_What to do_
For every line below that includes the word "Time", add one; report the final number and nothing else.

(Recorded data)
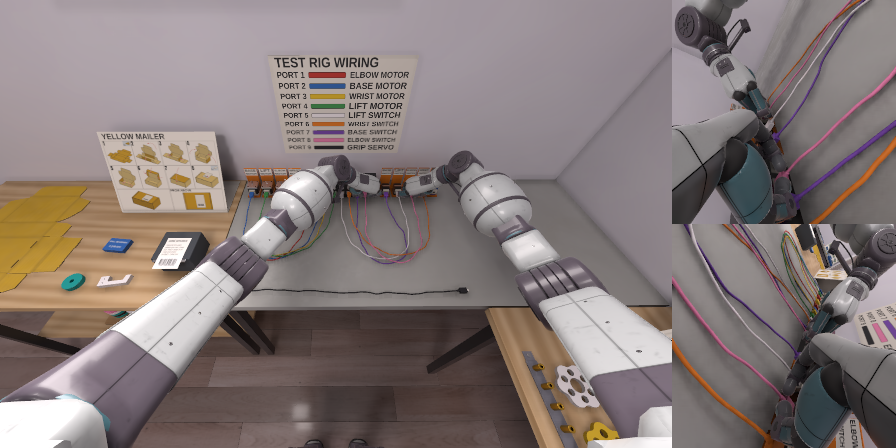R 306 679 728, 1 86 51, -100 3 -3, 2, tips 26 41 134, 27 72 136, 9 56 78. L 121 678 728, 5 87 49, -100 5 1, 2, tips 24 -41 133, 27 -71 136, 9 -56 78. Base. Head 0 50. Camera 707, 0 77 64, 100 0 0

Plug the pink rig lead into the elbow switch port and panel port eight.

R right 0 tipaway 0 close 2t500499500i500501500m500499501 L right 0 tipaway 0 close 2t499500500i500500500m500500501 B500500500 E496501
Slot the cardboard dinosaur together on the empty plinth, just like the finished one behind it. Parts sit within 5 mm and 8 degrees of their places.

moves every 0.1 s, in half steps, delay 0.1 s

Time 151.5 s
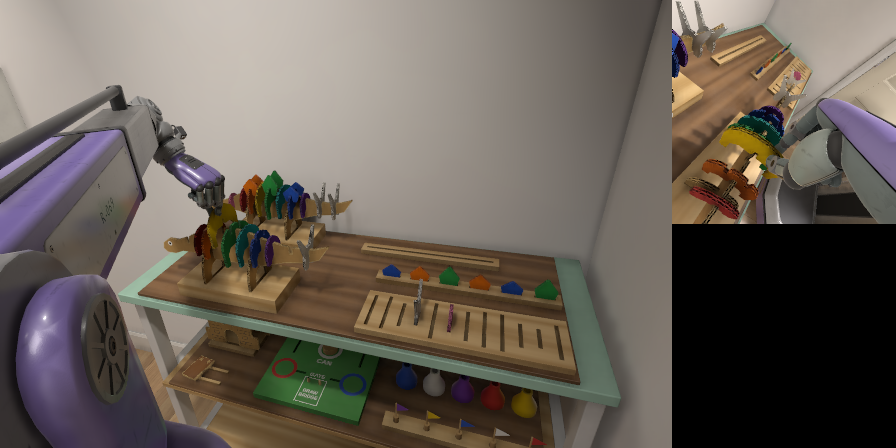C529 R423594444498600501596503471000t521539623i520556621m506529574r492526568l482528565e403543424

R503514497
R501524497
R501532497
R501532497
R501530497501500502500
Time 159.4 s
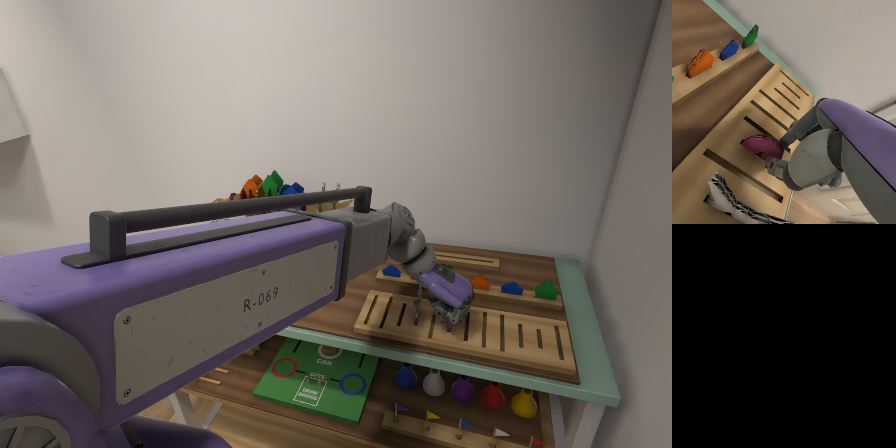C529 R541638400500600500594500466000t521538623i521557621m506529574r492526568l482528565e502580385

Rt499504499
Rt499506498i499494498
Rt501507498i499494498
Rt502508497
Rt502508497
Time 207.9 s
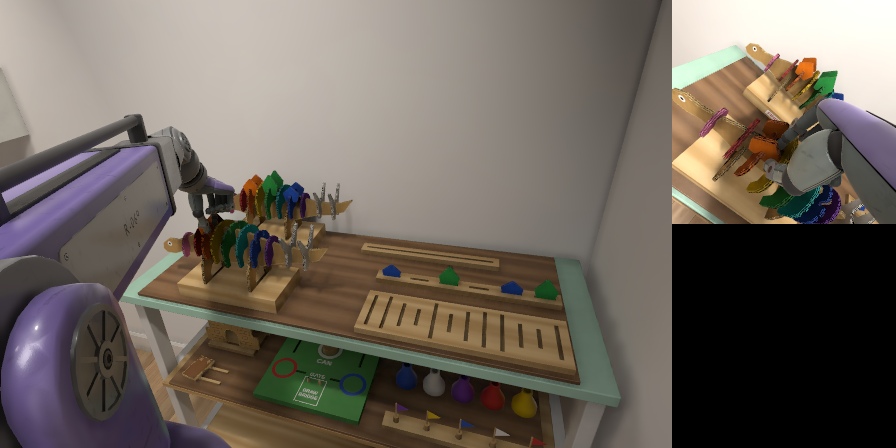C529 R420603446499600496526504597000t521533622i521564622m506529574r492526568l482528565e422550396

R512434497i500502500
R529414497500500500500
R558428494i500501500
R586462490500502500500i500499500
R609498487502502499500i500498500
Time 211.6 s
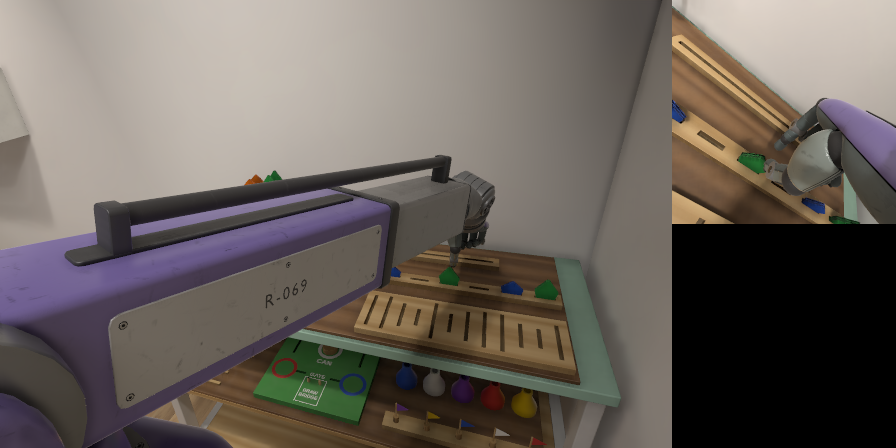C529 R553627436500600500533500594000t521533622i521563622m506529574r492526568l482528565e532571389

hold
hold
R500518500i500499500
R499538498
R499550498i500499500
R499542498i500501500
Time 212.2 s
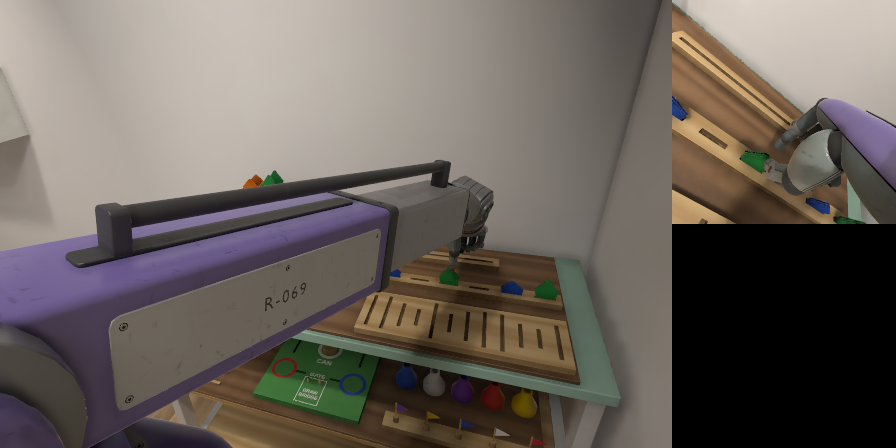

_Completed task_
5